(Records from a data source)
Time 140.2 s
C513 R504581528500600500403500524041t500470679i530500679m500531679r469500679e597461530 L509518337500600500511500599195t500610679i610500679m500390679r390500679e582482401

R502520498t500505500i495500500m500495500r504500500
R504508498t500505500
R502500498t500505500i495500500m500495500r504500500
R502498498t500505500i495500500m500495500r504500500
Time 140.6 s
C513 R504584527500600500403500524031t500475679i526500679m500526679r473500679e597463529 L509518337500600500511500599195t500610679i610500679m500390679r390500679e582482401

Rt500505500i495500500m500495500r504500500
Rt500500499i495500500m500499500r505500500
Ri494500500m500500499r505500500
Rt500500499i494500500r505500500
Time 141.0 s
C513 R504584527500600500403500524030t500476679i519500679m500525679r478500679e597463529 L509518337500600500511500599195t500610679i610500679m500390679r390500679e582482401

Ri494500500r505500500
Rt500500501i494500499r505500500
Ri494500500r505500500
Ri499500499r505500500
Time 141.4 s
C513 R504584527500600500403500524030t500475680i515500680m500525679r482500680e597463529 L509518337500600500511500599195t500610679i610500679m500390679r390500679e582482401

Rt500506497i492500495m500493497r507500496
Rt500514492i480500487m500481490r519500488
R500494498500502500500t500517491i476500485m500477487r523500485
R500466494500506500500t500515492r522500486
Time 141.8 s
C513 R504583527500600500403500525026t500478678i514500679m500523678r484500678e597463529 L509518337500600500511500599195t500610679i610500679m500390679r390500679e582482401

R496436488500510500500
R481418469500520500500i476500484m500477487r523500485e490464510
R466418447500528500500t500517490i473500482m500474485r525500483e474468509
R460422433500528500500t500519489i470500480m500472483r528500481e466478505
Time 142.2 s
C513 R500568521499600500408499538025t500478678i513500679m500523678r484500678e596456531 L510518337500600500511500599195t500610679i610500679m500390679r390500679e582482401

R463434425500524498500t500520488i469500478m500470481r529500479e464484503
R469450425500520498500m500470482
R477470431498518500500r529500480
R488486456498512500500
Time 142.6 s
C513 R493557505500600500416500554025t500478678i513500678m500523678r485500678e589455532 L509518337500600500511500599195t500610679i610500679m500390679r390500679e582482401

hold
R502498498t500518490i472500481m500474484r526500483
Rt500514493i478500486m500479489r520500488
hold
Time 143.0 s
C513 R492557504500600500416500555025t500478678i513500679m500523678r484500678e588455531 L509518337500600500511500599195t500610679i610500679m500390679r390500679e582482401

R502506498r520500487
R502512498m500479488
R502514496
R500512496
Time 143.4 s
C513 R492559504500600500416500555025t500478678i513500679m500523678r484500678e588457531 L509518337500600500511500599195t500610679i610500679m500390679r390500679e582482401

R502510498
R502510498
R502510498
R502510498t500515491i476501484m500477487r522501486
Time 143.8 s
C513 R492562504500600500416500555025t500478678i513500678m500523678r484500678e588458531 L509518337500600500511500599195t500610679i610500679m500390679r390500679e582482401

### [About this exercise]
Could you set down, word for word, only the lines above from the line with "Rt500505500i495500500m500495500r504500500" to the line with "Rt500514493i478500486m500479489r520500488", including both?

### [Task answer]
Rt500505500i495500500m500495500r504500500
Rt500500499i495500500m500499500r505500500
Ri494500500m500500499r505500500
Rt500500499i494500500r505500500
Time 141.0 s
C513 R504584527500600500403500524030t500476679i519500679m500525679r478500679e597463529 L509518337500600500511500599195t500610679i610500679m500390679r390500679e582482401

Ri494500500r505500500
Rt500500501i494500499r505500500
Ri494500500r505500500
Ri499500499r505500500
Time 141.4 s
C513 R504584527500600500403500524030t500475680i515500680m500525679r482500680e597463529 L509518337500600500511500599195t500610679i610500679m500390679r390500679e582482401

Rt500506497i492500495m500493497r507500496
Rt500514492i480500487m500481490r519500488
R500494498500502500500t500517491i476500485m500477487r523500485
R500466494500506500500t500515492r522500486
Time 141.8 s
C513 R504583527500600500403500525026t500478678i514500679m500523678r484500678e597463529 L509518337500600500511500599195t500610679i610500679m500390679r390500679e582482401

R496436488500510500500
R481418469500520500500i476500484m500477487r523500485e490464510
R466418447500528500500t500517490i473500482m500474485r525500483e474468509
R460422433500528500500t500519489i470500480m500472483r528500481e466478505
Time 142.2 s
C513 R500568521499600500408499538025t500478678i513500679m500523678r484500678e596456531 L510518337500600500511500599195t500610679i610500679m500390679r390500679e582482401

R463434425500524498500t500520488i469500478m500470481r529500479e464484503
R469450425500520498500m500470482
R477470431498518500500r529500480
R488486456498512500500
Time 142.6 s
C513 R493557505500600500416500554025t500478678i513500678m500523678r485500678e589455532 L509518337500600500511500599195t500610679i610500679m500390679r390500679e582482401

hold
R502498498t500518490i472500481m500474484r526500483
Rt500514493i478500486m500479489r520500488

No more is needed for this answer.